Five points on $(x-y)$ plane $ (x1,y1), (x2,y2),… (x5,y5)$ defining a common conic intersection curve $C$ are obtained by section with variably inclined right circular cones i.e.,variable vertex $V$ position.
Find locus $L$ of all vertices $V.$
Background:
We have $ \epsilon$= eccentricity , $\gamma=$ semi-vertical angle of cone, $\alpha =$ angle to symmetry axis and since
$$\epsilon=\dfrac{\cos\gamma}{\cos\alpha},$$
the above relation implies that that every conic section is associated uniquely with an intersected right circular cone upto
- scale
- rotation around axis of symmetry and
- translation
Special case : If $C$ is a circle then $L$ is the common axis of symmetry of each cone.
Thanks in advance for pointers to vertex locus finding.
Best Answer
If the given conic is either an ellipse or a hyperbola, vertex $V$ of the cone must lie on the plane perpendicular to the plane of the conic and passing through its foci.
Let $A$ and $B$ be the endpoints of the transverse axis of the conic, $V$ the cone vertex, and $2u$ the aperture angle of the cone. Let then $P$ be any point on the ellipse and $H$ its projection onto $AB$. A plane through $P$, perpendicular to the axis of the cone, intersects the cone along a circle $A'B'P$ (see diagram below), where $A'$ and $B'$ lie on plane $VAB$.

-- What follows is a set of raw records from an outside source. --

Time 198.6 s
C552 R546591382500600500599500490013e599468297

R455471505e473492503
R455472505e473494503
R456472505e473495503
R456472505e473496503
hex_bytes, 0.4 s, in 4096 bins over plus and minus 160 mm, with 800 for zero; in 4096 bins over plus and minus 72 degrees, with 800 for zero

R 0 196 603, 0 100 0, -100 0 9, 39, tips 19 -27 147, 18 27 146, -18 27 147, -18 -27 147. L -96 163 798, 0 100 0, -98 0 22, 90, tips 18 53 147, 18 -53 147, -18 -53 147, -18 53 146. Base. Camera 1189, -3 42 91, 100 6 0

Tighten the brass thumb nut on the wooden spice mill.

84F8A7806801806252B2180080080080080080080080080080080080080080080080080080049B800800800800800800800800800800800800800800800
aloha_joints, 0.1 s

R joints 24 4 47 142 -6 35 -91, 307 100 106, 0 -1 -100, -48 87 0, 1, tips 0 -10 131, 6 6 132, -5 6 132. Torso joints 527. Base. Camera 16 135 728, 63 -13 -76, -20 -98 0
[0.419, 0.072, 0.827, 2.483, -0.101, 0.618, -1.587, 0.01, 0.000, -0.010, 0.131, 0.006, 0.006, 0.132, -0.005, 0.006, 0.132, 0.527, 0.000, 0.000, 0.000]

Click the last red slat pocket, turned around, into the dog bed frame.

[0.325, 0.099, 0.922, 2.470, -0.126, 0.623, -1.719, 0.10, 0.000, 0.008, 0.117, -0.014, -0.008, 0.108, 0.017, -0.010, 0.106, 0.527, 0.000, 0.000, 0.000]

By the intersecting chords theorem we know that $PH^2=A'H\cdot B'H$. But, on the other hand, we have by similitude: $$ A'H:AH=BC:AB, \quad\hbox{that is:}\quad A'H={BC\over AB}\cdot AH; $$ $$ B'H:BH=AD:AB, \quad\hbox{that is:}\quad B'H={AD\over AB}\cdot BH. $$
If we set $n=VA$, $m=VB$ and $2a=AB$, the above formulas can be written as $$ A'H={m\sin u\over a}\cdot AH, \quad B'H={n\sin u\over a}\cdot BH, $$ and inserting these into the formula for $PH^2$ we get: $$ PH^2={mn\sin^2 u\over a^2}\,AH\cdot BH. $$ If $H$ is a focus of the conic, then $PH={b^2/a}$ is the semi-latus rectum, while $AH\cdot BH=|a^2-c^2|=b^2$ (as usual $2b$ is the length of the conjugate axis and $2c$ is the distance between foci) and from the above equation we get: $$ \tag{1} mn={b^2\over \sin^2 u}. $$ Another equation for $m$ and $n$ can be found from the cosine rule applied to triangle $AVB$: $$ \tag{2} m^2+n^2\mp2mn\cos2u=4a^2, $$ where sign $-$ must be taken for an ellipse ($\angle AVB=2u$) and sign $+$ for a hyperbola ($\angle AVB=\pi-2u$).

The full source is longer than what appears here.